FEC approves a new debt management strategy for 2016-2019

Federal Executive Council

The Federal Executive Council (FEC), on Wednesday, approved a new debt management strategy for 2016 to 2019.

The approval was sequel to a memo presented to the council by the Finance Minister Kemi Adeosun, following the expiration of the previous debt management strategy in 2015.

Adeosun, who spoke with the State House correspondents in Abuja, said that there was the need for a new strategy.

The minister explained that “there is the need for a new strategy for two reasons: one, the previous one had expired.

“Two, the new strategy becomes necessary given the current economic challenges and the economic focus of this government to reposition and diversify the economy’’.

She said that the debt strategy used as its basis, the medium term expenditure framework (MTEF), which was prepared and presented by the Ministry of Budget and National Planning.

Adeosun said that the MTEF assumed that the country would reduce its domestic debt as a percentage of GDP from one per cent to 0.7 per cent by 2019.

The reason, according to her, the administration recognises the need to stimulate the economy in the next three years and provide the basic infrastructure government need to be borrowing.

“We need to borrow at the most cost effective rate and to the cost effective and beneficial terms.’’

The minister added that the administration also recorgnised that there was the need to stimulate the private sector for it to grow with lending from the banks.

“So we don’t want government borrowing crowding out the private sector.

“So government has taken a strategic decision that where possible, we will borrow more externally, that is external debt, on dollars and other currencies.

“Because the interest rates are cheaper, the tenures are longer and thirdly it means that there is more room for banks to lend to the private sector, especially small and medium size enterprises’’.

She added that after approving the strategy, FEC issued the guidelines such that as the country would move its debts to dollar, it would need to focus more on non-oil exports.

She said that the discussion focused on how to make exports easier through reforms in the customs and other ministries.
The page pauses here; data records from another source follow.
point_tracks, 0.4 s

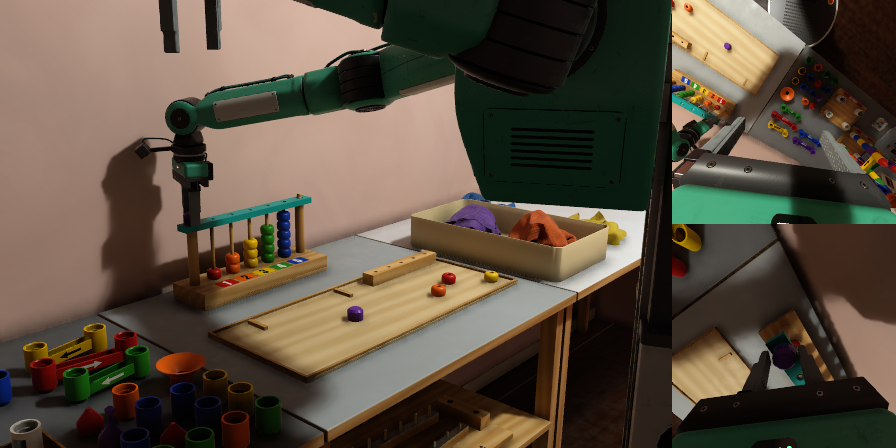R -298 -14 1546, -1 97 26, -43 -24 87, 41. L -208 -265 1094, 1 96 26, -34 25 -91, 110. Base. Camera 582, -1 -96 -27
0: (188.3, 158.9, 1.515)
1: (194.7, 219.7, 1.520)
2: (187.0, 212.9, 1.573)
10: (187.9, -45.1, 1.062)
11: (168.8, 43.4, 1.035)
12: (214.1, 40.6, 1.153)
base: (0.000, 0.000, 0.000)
The minister noted that there was demand for solid minerals and agriculture produce but that some of the customs and other quarantine regulations needed to be removed.

“If we do this, it will create foreign exchange earnings, so that when these borrowings that are in dollars are mature for repayment, there will be dollar revenues to pay them.’’

The minister also said that the FEC addressed the issue of multi-lateral loans from such agencies as the World Bank, AfDB and others.

According to her, there are concerns that some of the previous agreements that Nigeria entered into are not optimal.

She said that FEC agreed that since they were not grants but loans, the country should be confident enough to negotiate with the lenders to ensure that the loans are favourable to Nigeria.

FEC, she added, agreed to put new structures in the domestic market “particularly Skunk bonds, infrastructure bonds and inflation mint bonds to deepen the domestic market and create greater opportunity’’.

“This is a strategy that will determine how we manage our borrowings for the next three years and the polices that will follow.

“The FEC made it clear that we must make sure that our costs are low and that we should manage the risks, especially foreign exchange risks.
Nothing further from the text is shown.